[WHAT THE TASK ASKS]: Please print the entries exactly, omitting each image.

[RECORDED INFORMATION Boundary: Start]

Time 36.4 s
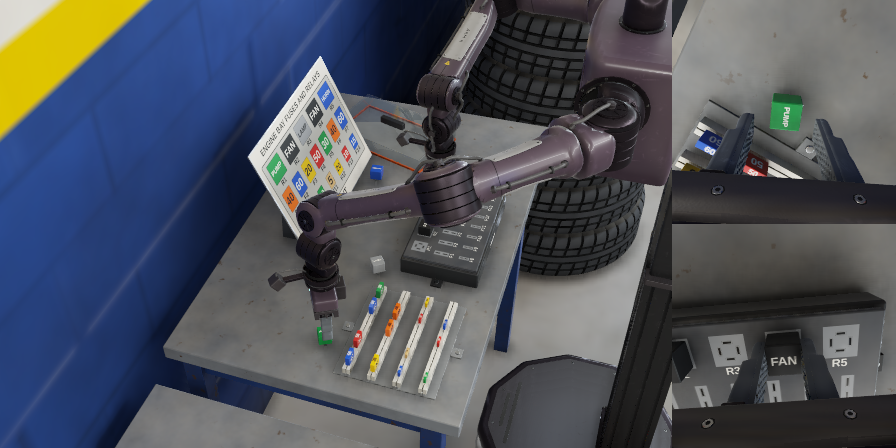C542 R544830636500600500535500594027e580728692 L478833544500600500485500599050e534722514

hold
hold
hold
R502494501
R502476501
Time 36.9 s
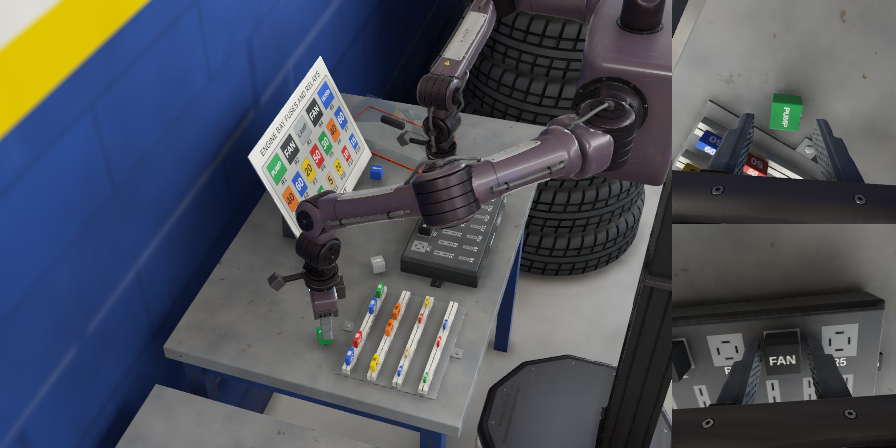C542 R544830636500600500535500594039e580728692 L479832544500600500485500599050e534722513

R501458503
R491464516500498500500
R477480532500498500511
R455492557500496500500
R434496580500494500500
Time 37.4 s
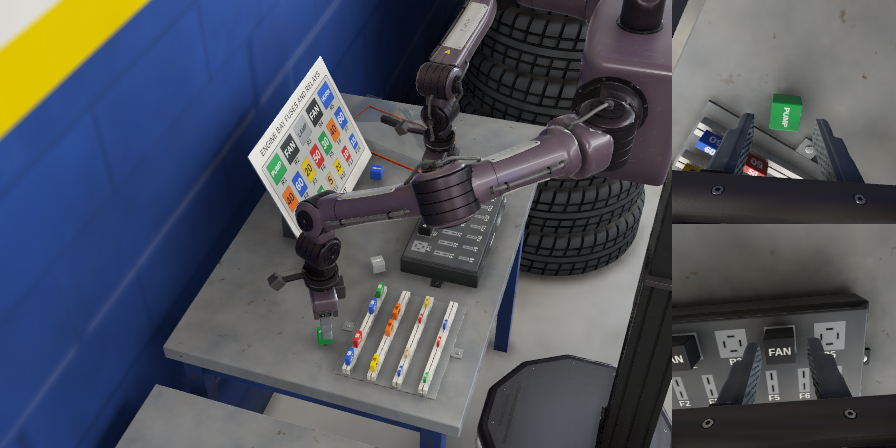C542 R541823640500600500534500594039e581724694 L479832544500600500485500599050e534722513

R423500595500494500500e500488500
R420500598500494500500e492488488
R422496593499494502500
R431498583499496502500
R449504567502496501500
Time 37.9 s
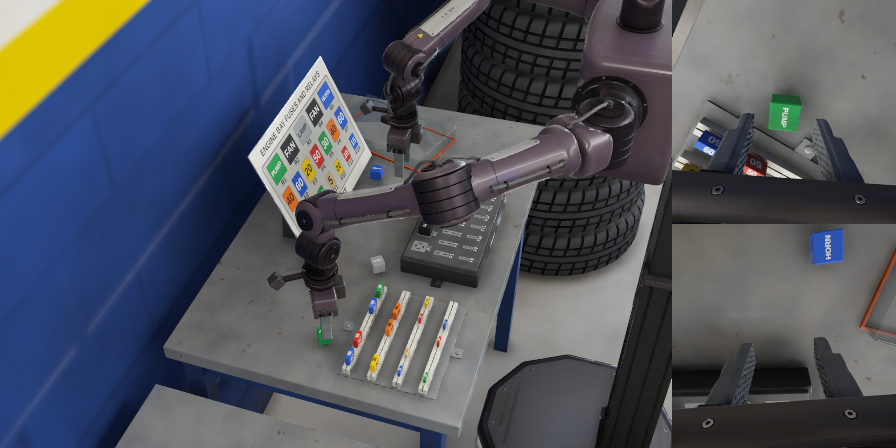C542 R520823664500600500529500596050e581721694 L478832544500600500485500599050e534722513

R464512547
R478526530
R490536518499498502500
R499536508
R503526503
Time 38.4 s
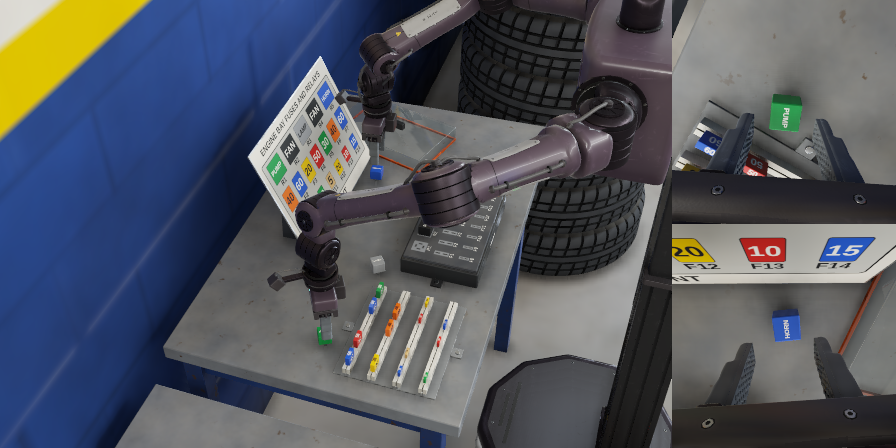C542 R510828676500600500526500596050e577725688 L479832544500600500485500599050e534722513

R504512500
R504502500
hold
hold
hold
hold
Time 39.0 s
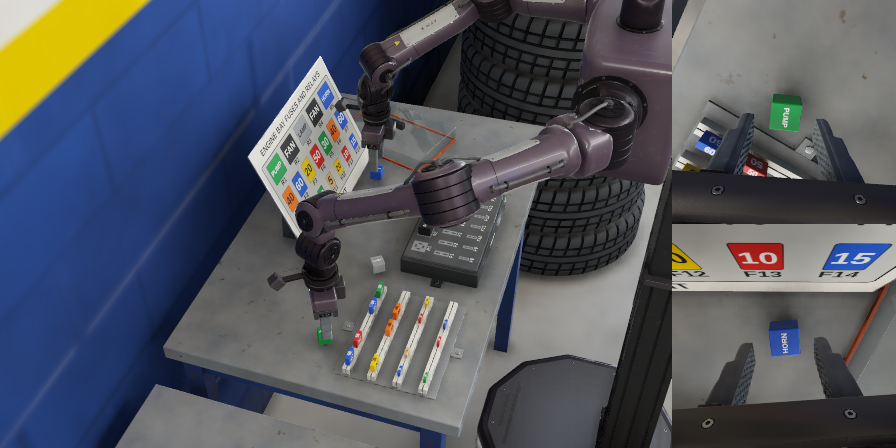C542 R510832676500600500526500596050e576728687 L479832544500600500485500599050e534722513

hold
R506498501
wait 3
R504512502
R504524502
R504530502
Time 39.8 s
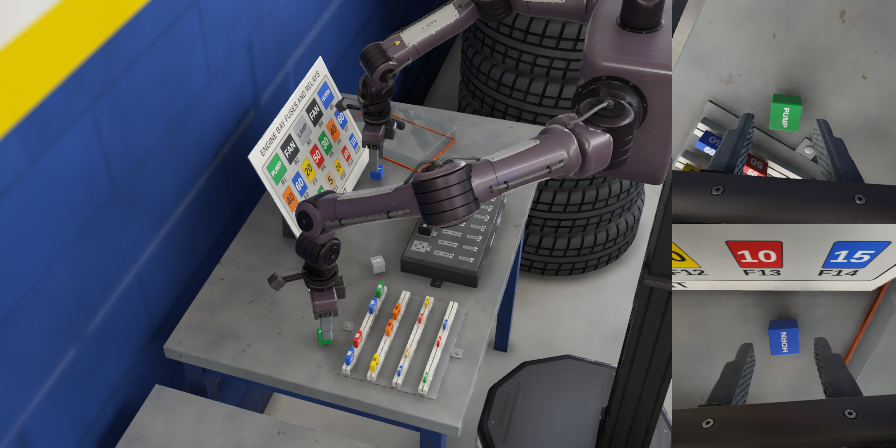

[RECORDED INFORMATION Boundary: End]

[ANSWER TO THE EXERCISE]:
Time 36.4 s
C542 R544830636500600500535500594027e580728692 L478833544500600500485500599050e534722514

hold
hold
hold
R502494501
R502476501
Time 36.9 s
C542 R544830636500600500535500594039e580728692 L479832544500600500485500599050e534722513

R501458503
R491464516500498500500
R477480532500498500511
R455492557500496500500
R434496580500494500500
Time 37.4 s
C542 R541823640500600500534500594039e581724694 L479832544500600500485500599050e534722513

R423500595500494500500e500488500
R420500598500494500500e492488488
R422496593499494502500
R431498583499496502500
R449504567502496501500
Time 37.9 s
C542 R520823664500600500529500596050e581721694 L478832544500600500485500599050e534722513

R464512547
R478526530
R490536518499498502500
R499536508
R503526503
Time 38.4 s
C542 R510828676500600500526500596050e577725688 L479832544500600500485500599050e534722513

R504512500
R504502500
hold
hold
hold
hold
Time 39.0 s
C542 R510832676500600500526500596050e576728687 L479832544500600500485500599050e534722513

hold
R506498501
wait 3
R504512502
R504524502
R504530502
Time 39.8 s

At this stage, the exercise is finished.